A situação epidemiológica em Portugal, originada pela doença COVID-19, tem vindo a exigir do Governo a implementação de medidas extraordinárias com vista à prevenção da sua transmissão.

Apesar da tendência atual de evolução da situação epidemiológica, verifica-se que os novos contágios decorrem, frequentemente, de situações de incumprimento das normas de distanciamento físico, em especial em eventos que implicam a aglomeração de pessoas.

Torna-se necessário, portanto, associar o incumprimento das disposições que visam assegurar a adoção de práticas sociais adequadas à aplicação de sanções administrativas com efeito predominantemente dissuasor. Com efeito, o facto de terem ocorrido incumprimentos a estas regras evidencia que se torna essencial a criação de um regime sancionatório que assegure o escrupuloso cumprimento, pela população, das medidas que são indispensáveis à contenção da infeção, como são, por exemplo, o dever de manter o distanciamento físico e as medidas destinadas a evitar a aglomeração de pessoas.

A necessidade de um quadro sancionatório tem, aliás, sido constantemente avaliada pelo Governo.
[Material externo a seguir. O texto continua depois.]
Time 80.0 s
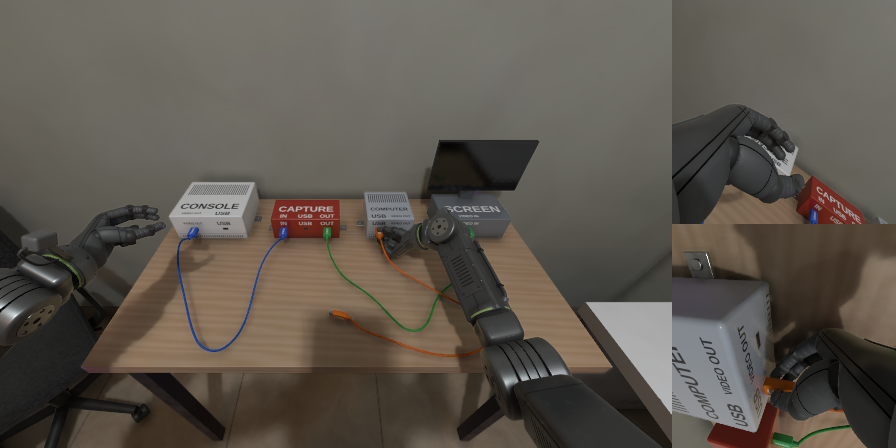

No presente, tal ocorre ao abrigo do n.º 5 da Resolução do Conselho de Ministros n.º 40-A/2020, de 29 de maio, na sua redação atual, que estabelece que o Governo «avalia, a todo o tempo, a necessidade de aprovação de um quadro sancionatório por violação da presente resolução, com base no reporte efetuado pelas forças e serviços de segurança ao membro do Governo responsável pela área da administração interna relativamente ao grau de acatamento das medidas adotadas pela presente resolução».

Sucede, no entanto, que a Lei n.º 27/2006, de 3 de julho, na sua redação atual, que aprova a Lei de Bases da Proteção Civil, não contém um quadro contraordenacional que seja instrumental ao bom cumprimento das medidas adotadas no seu âmbito, não obstante o teor dos seus artigos 6.º e 11.º

Não obstante, a Lei de Bases da Proteção Civil prevê, no seu artigo 62.º que, «sem prejuízo das sanções já previstas, o Governo define as contraordenações correspondentes à violação das normas da presente lei que implicam deveres e comportamentos necessários à execução da política de proteção civil.»

Deste modo, o citado artigo habilita o Governo a definir contraordenações que sejam necessárias a assegurar o cumprimento dos deveres previstos na regulamentação dos estados de alerta, contingência e calamidade, declarados ao abrigo da Lei de Bases da Proteção Civil.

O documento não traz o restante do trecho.